Set over the course of a single night (prom night!), Blockers details the bungled execution of a “sex pact” between three teen friends who all plan to lose their virginity in tandem. Because they’re young women and not the typical Apatow-modeled dudes who usually helm these pictures, this plan was met with extreme resistance from their snooping parents. Leslie Mann is finally given to something to do for once as a stressed-out Alpha Mom who wants to protect her daughter form repeating her worst mistakes. John Cena, appearing in Pure Dad cargo shorts, is the typical overprotective father who’s terrified of his teen daughter’s sexuality despite his better judgment. Ike Barinholtz is the most nuanced of the three. He generally disagrees with the other parents’ sex-negative paranoia, but also wants to protect his own daughter, who he knows to be a closeted lesbian, from committing herself to a traumatizing heterosexual experience just to feel like she belongs. The heightened delusions & deranged coddling impulses that torment these parents are the butt of the film’s ultimate joke; their fear of young female sexuality is an eternally embarrassing punchline. Meanwhile, the three damsels they attempt to rescue (Kathryn Newton, Gideon Adlon, and MVP Geraldine Viswanathan, who steals every scene she’s afforded) are doing just fine navigating all the awkward, grotesque, humiliating, and absurdly silly pitfalls that accompany pangs of teenage horniness, as countless dudes in losing-your-virginity comedies have in the past. The blatant double standard in question is extensively & explicitly challenged in the film’s dialogue, but Blockers is rarely outright didactic in its sex-positive politics. Moralizing about the policing of femme teen sexuality is instead allowed to be a background flavor that enhances, but does not overpower the usual gross-out gags that steer the genre: butt-stuff, drug-trips, puke, unwelcome nudity – all the standard hallmarks of a post-John Waters mainstream comedy.

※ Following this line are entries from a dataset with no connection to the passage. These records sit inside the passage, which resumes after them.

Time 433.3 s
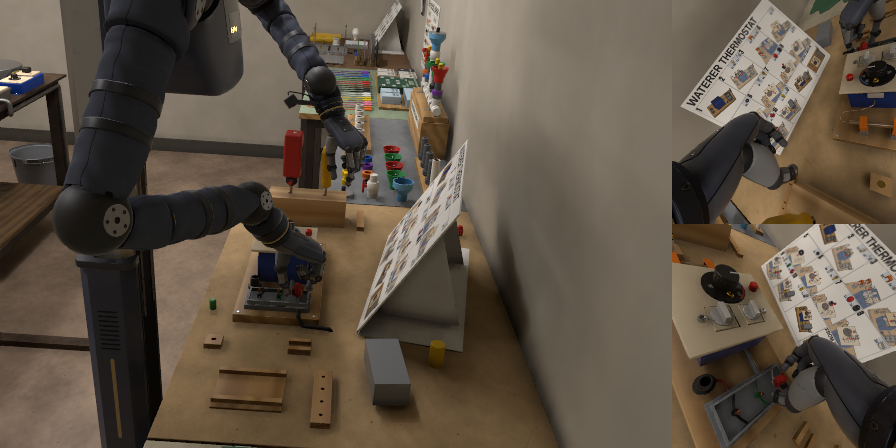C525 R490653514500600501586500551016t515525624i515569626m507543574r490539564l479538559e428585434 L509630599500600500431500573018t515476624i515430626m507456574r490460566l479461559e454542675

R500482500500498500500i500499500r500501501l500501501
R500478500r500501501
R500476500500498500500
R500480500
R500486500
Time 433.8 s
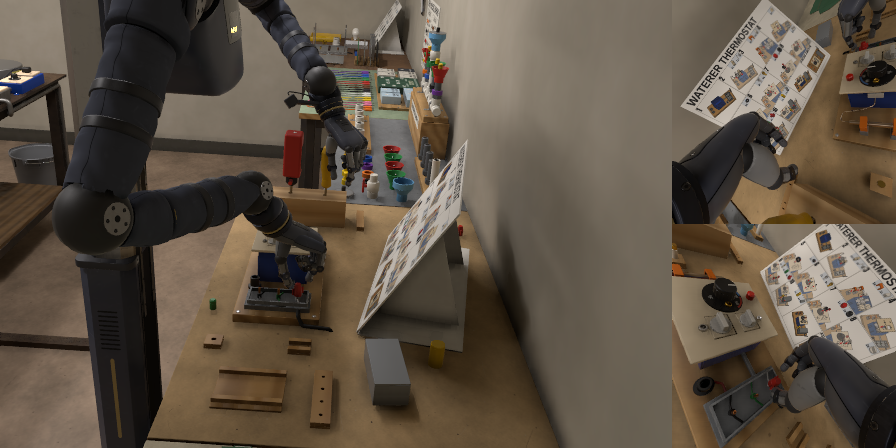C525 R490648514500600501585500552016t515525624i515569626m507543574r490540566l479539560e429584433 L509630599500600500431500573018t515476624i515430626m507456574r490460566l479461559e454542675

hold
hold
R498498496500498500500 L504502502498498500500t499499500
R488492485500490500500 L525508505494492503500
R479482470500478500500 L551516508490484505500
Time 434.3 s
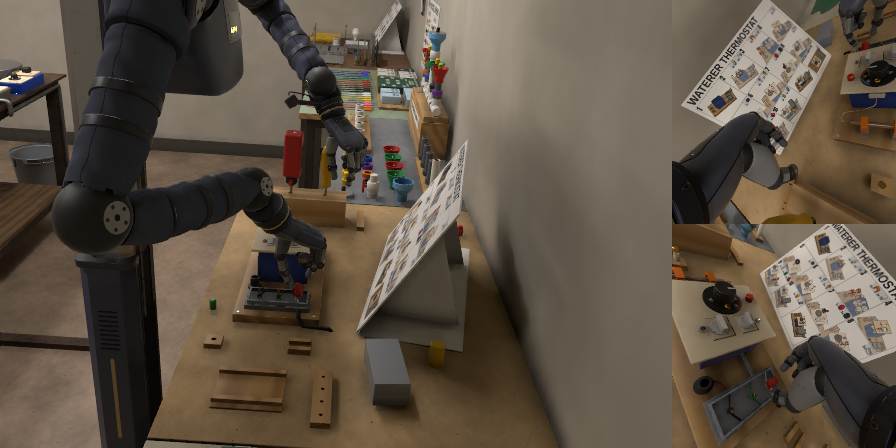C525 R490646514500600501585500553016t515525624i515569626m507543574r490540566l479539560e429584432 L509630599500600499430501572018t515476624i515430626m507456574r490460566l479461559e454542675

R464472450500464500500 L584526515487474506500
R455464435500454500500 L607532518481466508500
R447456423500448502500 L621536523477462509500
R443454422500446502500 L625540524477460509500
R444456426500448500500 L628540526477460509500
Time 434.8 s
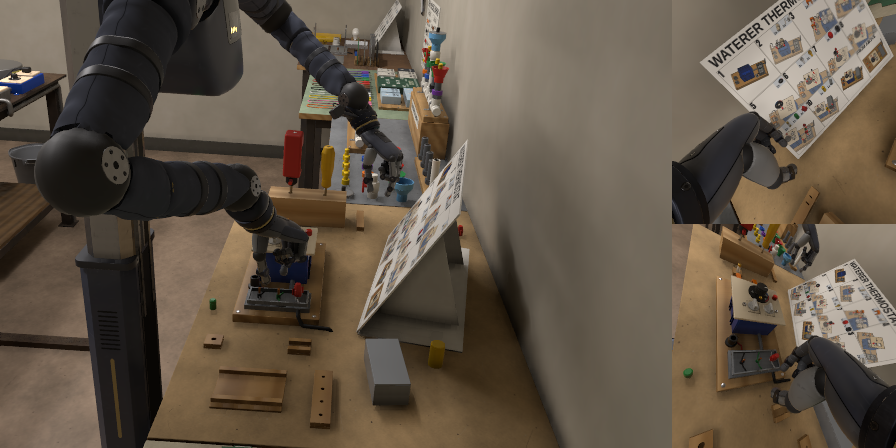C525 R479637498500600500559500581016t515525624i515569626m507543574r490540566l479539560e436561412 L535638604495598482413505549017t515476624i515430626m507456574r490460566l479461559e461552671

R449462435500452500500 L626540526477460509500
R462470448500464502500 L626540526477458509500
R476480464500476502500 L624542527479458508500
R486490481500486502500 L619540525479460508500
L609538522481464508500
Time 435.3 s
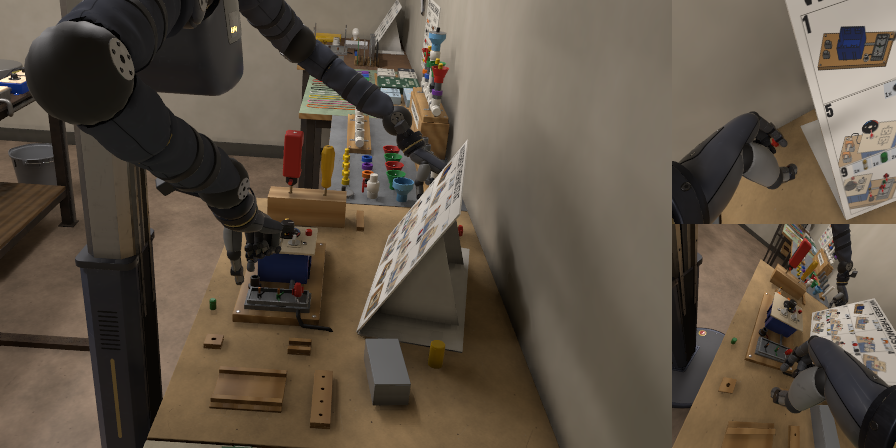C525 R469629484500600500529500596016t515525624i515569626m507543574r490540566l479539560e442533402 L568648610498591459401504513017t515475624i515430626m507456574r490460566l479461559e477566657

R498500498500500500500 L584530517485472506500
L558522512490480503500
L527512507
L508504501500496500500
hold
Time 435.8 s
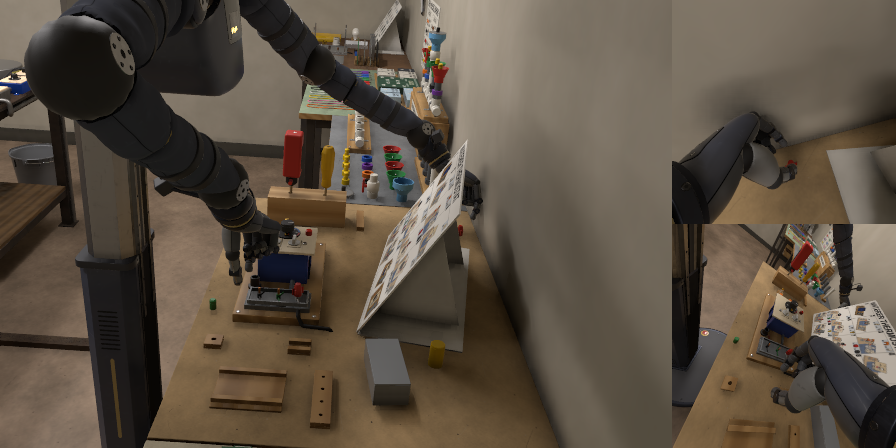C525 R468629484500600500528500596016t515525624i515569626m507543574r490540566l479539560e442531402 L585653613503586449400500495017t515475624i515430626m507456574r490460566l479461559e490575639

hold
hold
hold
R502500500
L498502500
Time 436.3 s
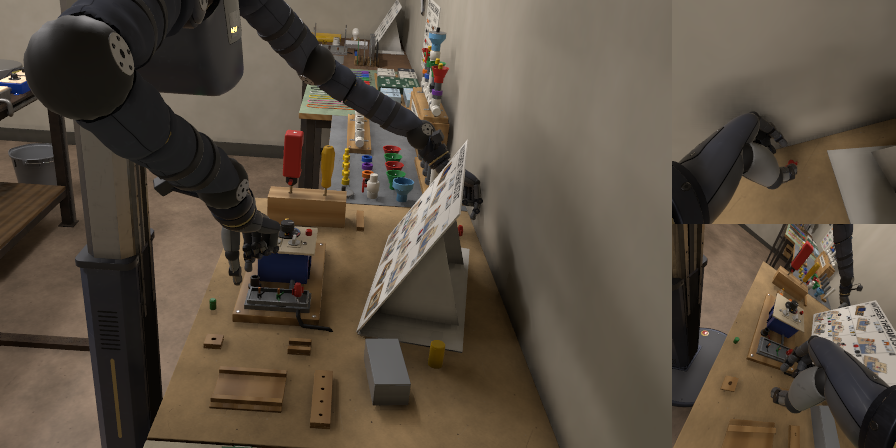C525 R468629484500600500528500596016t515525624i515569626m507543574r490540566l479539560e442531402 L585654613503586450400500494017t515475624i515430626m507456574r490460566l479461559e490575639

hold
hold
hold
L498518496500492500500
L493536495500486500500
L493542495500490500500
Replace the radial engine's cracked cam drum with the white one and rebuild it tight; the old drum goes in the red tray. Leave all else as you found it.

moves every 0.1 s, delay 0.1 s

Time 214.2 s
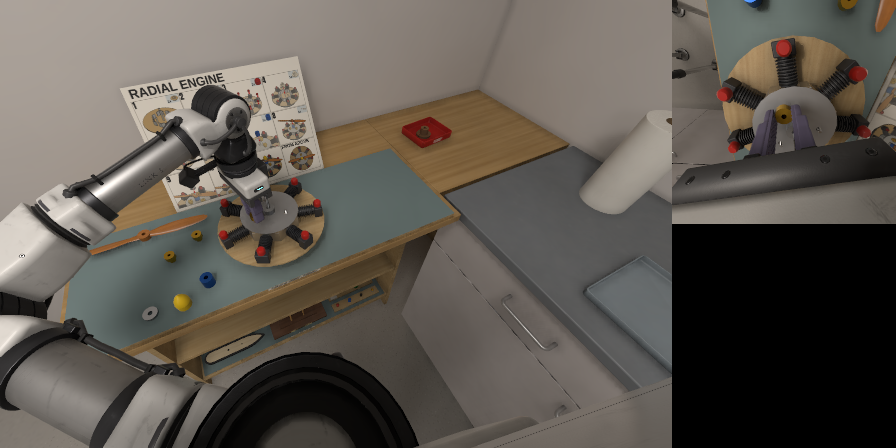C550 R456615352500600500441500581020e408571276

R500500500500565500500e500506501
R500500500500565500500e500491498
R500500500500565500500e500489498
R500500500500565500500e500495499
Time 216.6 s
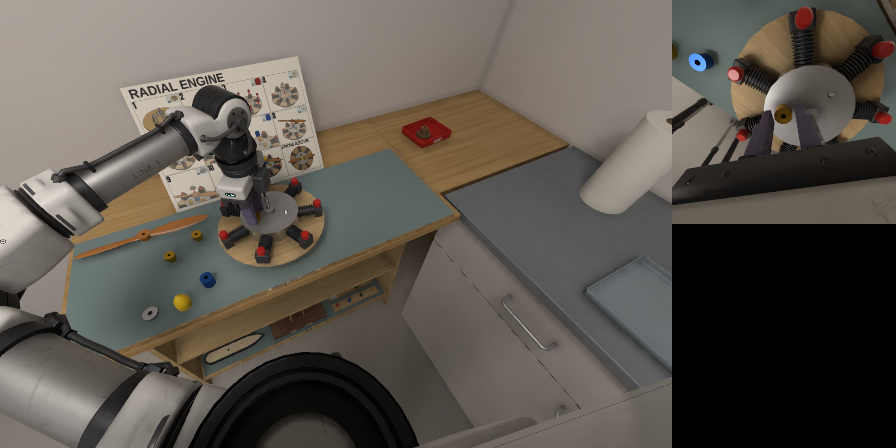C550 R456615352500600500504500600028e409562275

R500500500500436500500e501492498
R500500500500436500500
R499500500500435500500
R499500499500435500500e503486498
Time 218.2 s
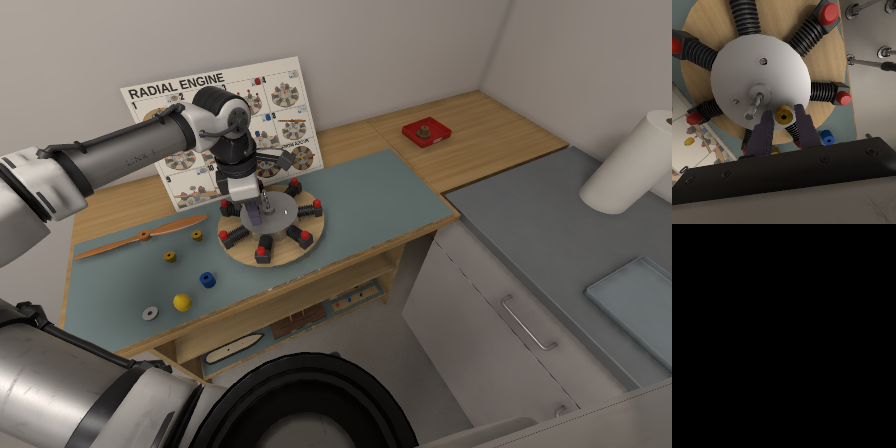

Like with most teen movies, the three girls’ personalities are visually established early on by their bedroom décor. The main girl’s bedroom is not as distinctly coded as her two besties’, but it does prominently feature a clue as to where the movie’s heart lies: a Sixteen Candles poster. Both Love, Simon and Blockers are chasing the John Hughes model of capturing the modern teen zeitgeist in a single picture and it’s lovely to see that they both feel the need to include prominent queer narratives in that mission (even if they happen to follow a coming-out misery pattern we’ve seen exhaustively repeated onscreen before). Blockers separates itself from Love, Simon in the open acknowledgment that sex & romance are both hilarious & disgusting, which is always going to be the more attractive route for me as an audience. I don’t think its own mold-breaking challenge to the gendered politics of the typical high school sex comedy are exactly revolutionary. if nothing else, The To Do List already delivered an excellent femme subversion of the trope to a tepid critical response in 2013 and 2014’s Wetlands has set the bar impossibly high for what a gross-out femme sex comedy can achieve. Blockers is a damn fun addition to that tide-change, though, one that’s surprisingly emotionally effective in its own continuation of a John Hughes tradition. Just like how critics are calling for a wave of normalized queer narratives in the Love, Simon vein, I’d love to live in a world where we’re afforded at least one of these gross-out femme sex comedies a year. Continuing to keep prominent queer characters as part of that tradition would also be ideal (which is admittedly something you don’t get in my pet favorites The Bronze or The To Do List), which is partly why Blockers is a shockingly well-considered precedent for how the teen sex comedy genre can remain both modernly relevant and true to its gross-out roots.